For readers seeking practical blockchain investment opportunities, this consolidation phase could offer strategic positioning windows:
- Dollar-cost averaging into Bitcoin during range-bound periods.
- Monitoring altcoin rotation triggered by capital returning to risk assets.
- Identifying infrastructure tokens benefiting from ETF ecosystem growth.
Sideways markets often create asymmetric opportunities in emerging sectors such as decentralized physical infrastructure (DePIN), real-world asset tokenization (RWA), and AI-integrated blockchain networks.
7. Psychological Repair and Market Structure
Markets operate not only on liquidity but also on psychology. A 50% correction inflicts deep emotional damage. Investor confidence does not recover overnight.

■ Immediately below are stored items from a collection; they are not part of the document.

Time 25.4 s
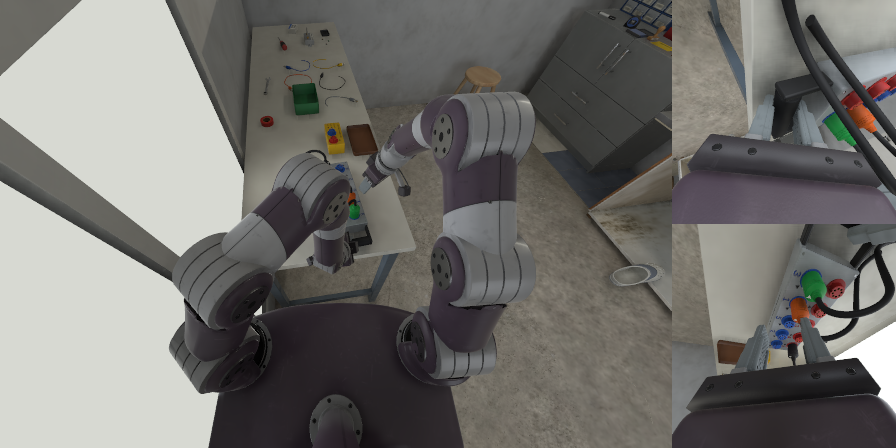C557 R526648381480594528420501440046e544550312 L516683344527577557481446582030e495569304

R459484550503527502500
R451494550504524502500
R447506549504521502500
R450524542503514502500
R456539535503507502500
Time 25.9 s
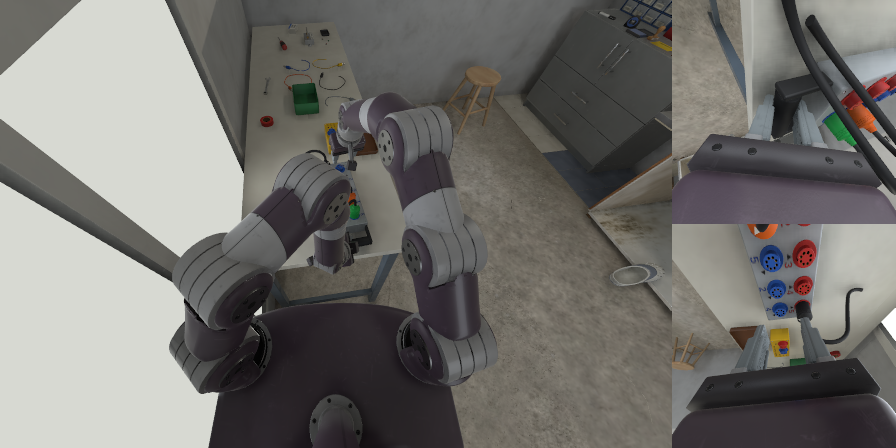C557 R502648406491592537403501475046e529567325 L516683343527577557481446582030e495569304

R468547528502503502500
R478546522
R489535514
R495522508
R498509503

Historical data suggests that after major corrections:
- Volatility contracts.
- Trading volumes decline.
- Long-term holders quietly accumulate.
- Retail participation remains subdued.
This phase may last three to six months. During such periods, volatility compression often precedes significant directional breakouts.
[Macro Support Levels]

8. Strategic Implications for Investors
For investors searching for new revenue sources or practical blockchain applications, the current environment demands strategic patience rather than aggressive speculation.
Key approaches include:
- Monitoring liquidity indicators rather than price alone.
- Tracking ETF net inflows weekly.
- Watching macro signals such as interest rate trajectories and dollar strength.
- Evaluating blockchain infrastructure projects benefiting from institutional adoption.
If Bitcoin stabilizes within the $60,000–$70,000 range, capital may rotate into high-conviction altcoin ecosystems. Historically, altcoin cycles begin after Bitcoin establishes range stability.
However, if macro deterioration accelerates, capital preservation strategies may become paramount.
Conclusion
Bitcoin stands at a pivotal moment. Selling pressure appears to be waning, supported by on-chain data and oversold technical indicators. Yet liquidity conditions remain fragile, and macroeconomic uncertainty looms large.
Rather than anticipating an immediate V-shaped recovery, analysts widely expect a prolonged consolidation phase lasting several months. This period may resemble previous crypto winters — psychologically draining but structurally constructive.
For forward-looking investors, consolidation is not stagnation. It is preparation.
If history repeats, the exhaustion of selling pressure will eventually give way to renewed bullish momentum. But patience, liquidity awareness, and disciplined capital allocation will determine who benefits most when the next crypto spring arrives.